Electronic supplementary material
The online version of this article (doi:10.1186/1472-6947-12-72) contains supplementary material, which is available to authorized users.
The author(s) declare that they have no competing interests.
JLW collected the corpus, designed the experiment, and contributed to writing the paper. LCY designed the study, interpreted experiment results, and contributed to writing the paper. PJC restructured the paper and contributed to writing the paper. All of authors read and approved the final manuscript.
Online psychiatric texts are natural language texts expressing depressive problems, published by Internet users via community-based web services such as web forums, message boards and blogs. Understanding the cause-effect relations embedded in these psychiatric texts can provide insight into the authors’ problems, thus increasing the effectiveness of online psychiatric services.
Previous studies have proposed the use of word pairs extracted from a set of sentence pairs to identify cause-effect relations between sentences.

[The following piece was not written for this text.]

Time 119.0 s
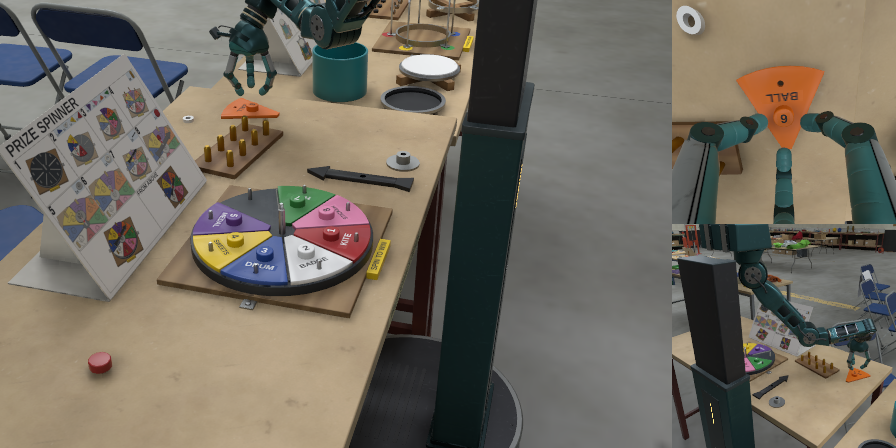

A word pair is made up of two words, with one coming from the cause text span and the other from the effect text span. Analysis of the relationship between these words can be used to capture individual word associations between cause and effect sentences. For instance, (broke up, life) and (boyfriend, meaningless) are two word pairs extracted from the sentence pair: “I broke up with my boyfriend. Life is now meaningless to me”. The major limitation of word pairs is that individual words in sentences usually cannot reflect the exact meaning of the cause and effect events, and thus may produce semantically incomplete word pairs, as the previous examples show. Therefore, this study proposes the use of inter-sentential language patterns such as ≪broke up, boyfriend>, <life, meaningless≫ to detect causality between sentences. The inter-sentential language patterns can capture associations among multiple words within and between sentences, thus can provide more precise information than word pairs. To acquire inter-sentential language patterns, we develop a text mining framework by extending the classical association rule mining algorithm such that it can discover frequently co-occurring patterns across the sentence boundary.

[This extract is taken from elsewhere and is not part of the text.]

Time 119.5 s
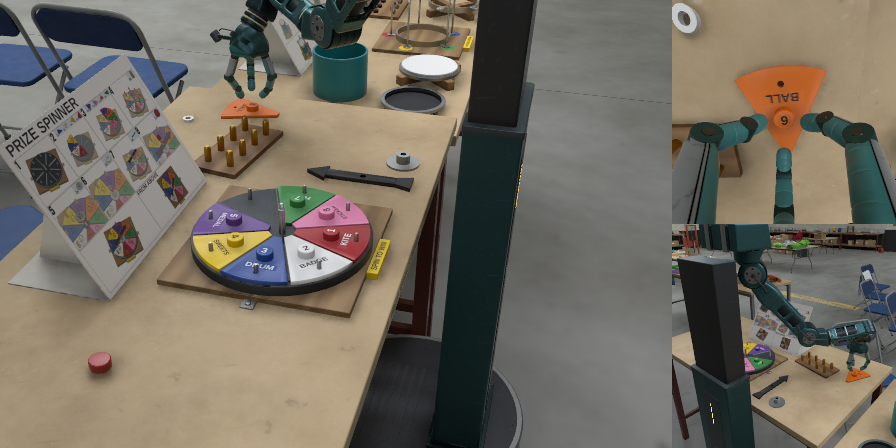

Performance was evaluated on a corpus of texts collected from PsychPark (http://www.psychpark.org), a virtual psychiatric clinic maintained by a group of volunteer professionals from the Taiwan Association of Mental Health Informatics. Experimental results show that the use of inter-sentential language patterns outperformed the use of word pairs proposed in previous studies.
This study demonstrates the acquisition of inter-sentential language patterns for causality detection from online psychiatric texts. Such semantically more complete and precise features can improve causality detection performance.